Читать книгу «Лучшее в нас: Почему насилия в мире стало меньше» онлайн полностью📖 — Стивена Пинкера — MyBook.

Давайте попробуем оценить количество насилия другим способом, вычислив уровень убийств относительно доли живых, а не погибших людей. Эту статистику сложнее посчитать по захоронениям, зато легче по большинству других источников, потому что нам нужно только количество погибших и численность населения, а не перечень смертей из прочих источников. Количество насильственных смертей на 100 000 человек населения в год – стандартная оценка количества убийств, и в тексте книги я буду использовать ее как мерило насилия. Чтобы прочувствовать значение этих цифр, помните, что в самой безопасной точке человеческой истории – в Западной Европе на рубеже XXI в. – число бытовых убийств составляет 1 на 100 000 человек в год[135]. Даже в самых миролюбивых обществах всегда найдутся молодые люди, ввязывающиеся в пьяные разборки, или старушки, подсыпающие мышьяк супругу в чай, так что это практически минимальный уровень, до которого может опуститься процент убийств. Среди современных стран Запада Соединенные Штаты находятся в опасной части списка по уровню убийств. В худшие 1970–1980-е гг. уровень убийств доходил до 10 на 100 000 человек, а в наиболее криминальных городах вроде Детройта поднимался до 45 на 100 000 человек в год[136]. Если вы живете в обществе с подобным уровнем убийств, вы будете замечать опасность и в обыденной жизни, а при уровне 100 убийств на 100 000 человек насилие коснется вас лично: предположим, у вас есть 100 родственников, друзей и близких знакомых, тогда в течение десяти лет один из них, вероятно, будет убит. Если рейтинг повысится до 1000 на 100 000 человек (1 %), вы будете терять одного знакомого в год и сами имеете хороший шанс погибнуть от руки убийцы.

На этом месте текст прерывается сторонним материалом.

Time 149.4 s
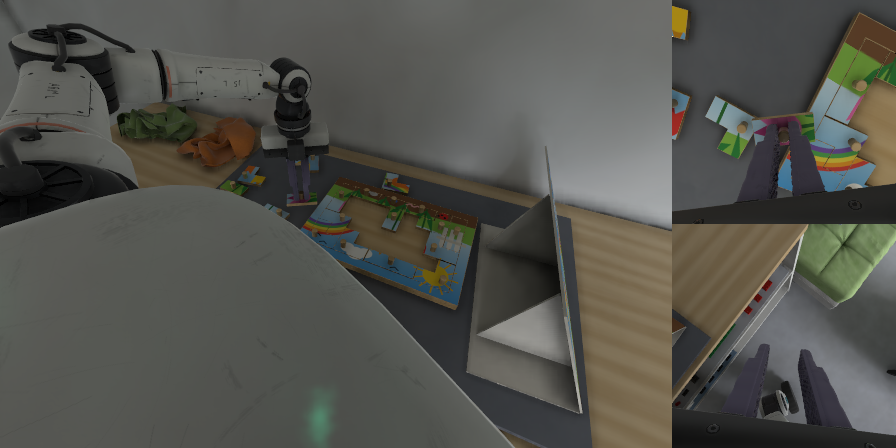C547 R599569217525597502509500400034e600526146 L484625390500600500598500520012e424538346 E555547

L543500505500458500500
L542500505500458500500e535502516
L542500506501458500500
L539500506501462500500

Рис. 2–3 показывает ежегодный уровень смертности в 27 догосударственных обществах (в том числе охотников-собирателей и охотников-земледельцев) и в девяти обществах под властью государства. Среднегодовой уровень смертности в войнах в догосударственных обществах составляет 524 на 100 000, или примерно полпроцента. В государстве ацтеков в Центральной Мексике – а эта империя воевала довольно часто – уровень был в два раза ниже[137]. Еще ниже в таблице располагаются данные по четырем государствам в столетия, ознаменовавшиеся наиболее разрушительными для них войнами. Франция XIX в. участвовала в революционных и Наполеоновских войнах, воевала с Россией и теряла в среднем 70 на 100 000 человек в год. XX в. был омрачен двумя мировыми войнами, повлекшими огромные потери для Германии, Японии и СССР/России, которая в том же веке пострадала от Гражданской и других войн. Ежегодная смертность в этих странах в XX в. равна 144, 27 и 135 на 100 000 человек в год соответственно[138]. Соединенные Штаты в XX в. приобрели репутацию воинственной державы: страна сражалась в двух мировых войнах, а также на Филиппинах, в Корее, Вьетнаме и Ираке. Но ежегодные потери американцев были даже меньше, чем у других крупных государств в этом веке, примерно 3,7 на 100 000 человек[139]. Даже если мы суммируем все смерти от организованного насилия по всему миру за весь век – войны, геноцид, чистки и искусственно созданный голод, мы получим уровень в 60 на 100 000 человек в год[140]. Полоски, представляющие США и весь мир в 2005 г., такие тонкие, что почти незаметны на графике[141].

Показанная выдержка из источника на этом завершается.